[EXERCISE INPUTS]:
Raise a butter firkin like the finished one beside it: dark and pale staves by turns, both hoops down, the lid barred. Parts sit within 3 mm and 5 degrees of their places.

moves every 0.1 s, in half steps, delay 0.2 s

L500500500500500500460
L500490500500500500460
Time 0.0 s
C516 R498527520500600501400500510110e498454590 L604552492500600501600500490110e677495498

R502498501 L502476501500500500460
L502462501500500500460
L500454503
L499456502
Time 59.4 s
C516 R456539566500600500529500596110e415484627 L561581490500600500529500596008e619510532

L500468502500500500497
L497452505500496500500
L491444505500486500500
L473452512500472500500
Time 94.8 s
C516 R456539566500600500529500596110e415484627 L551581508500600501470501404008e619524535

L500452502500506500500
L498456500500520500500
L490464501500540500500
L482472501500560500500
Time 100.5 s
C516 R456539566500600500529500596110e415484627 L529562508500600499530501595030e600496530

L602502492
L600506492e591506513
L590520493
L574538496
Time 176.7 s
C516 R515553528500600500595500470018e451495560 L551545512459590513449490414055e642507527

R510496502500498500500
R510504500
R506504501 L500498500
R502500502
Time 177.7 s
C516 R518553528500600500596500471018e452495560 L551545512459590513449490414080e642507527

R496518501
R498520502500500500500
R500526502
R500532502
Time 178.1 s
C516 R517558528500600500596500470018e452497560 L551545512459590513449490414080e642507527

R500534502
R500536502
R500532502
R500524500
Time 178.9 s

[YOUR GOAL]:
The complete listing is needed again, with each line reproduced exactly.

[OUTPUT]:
Raise a butter firkin like the finished one beside it: dark and pale staves by turns, both hoops down, the lid barred. Parts sit within 3 mm and 5 degrees of their places.

moves every 0.1 s, in half steps, delay 0.2 s

L500500500500500500460
L500490500500500500460
Time 0.0 s
C516 R498527520500600501400500510110e498454590 L604552492500600501600500490110e677495498

R502498501 L502476501500500500460
L502462501500500500460
L500454503
L499456502
Time 59.4 s
C516 R456539566500600500529500596110e415484627 L561581490500600500529500596008e619510532

L500468502500500500497
L497452505500496500500
L491444505500486500500
L473452512500472500500
Time 94.8 s
C516 R456539566500600500529500596110e415484627 L551581508500600501470501404008e619524535

L500452502500506500500
L498456500500520500500
L490464501500540500500
L482472501500560500500
Time 100.5 s
C516 R456539566500600500529500596110e415484627 L529562508500600499530501595030e600496530

L602502492
L600506492e591506513
L590520493
L574538496
Time 176.7 s
C516 R515553528500600500595500470018e451495560 L551545512459590513449490414055e642507527

R510496502500498500500
R510504500
R506504501 L500498500
R502500502
Time 177.7 s
C516 R518553528500600500596500471018e452495560 L551545512459590513449490414080e642507527

R496518501
R498520502500500500500
R500526502
R500532502
Time 178.1 s
C516 R517558528500600500596500470018e452497560 L551545512459590513449490414080e642507527

R500534502
R500536502
R500532502
R500524500
Time 178.9 s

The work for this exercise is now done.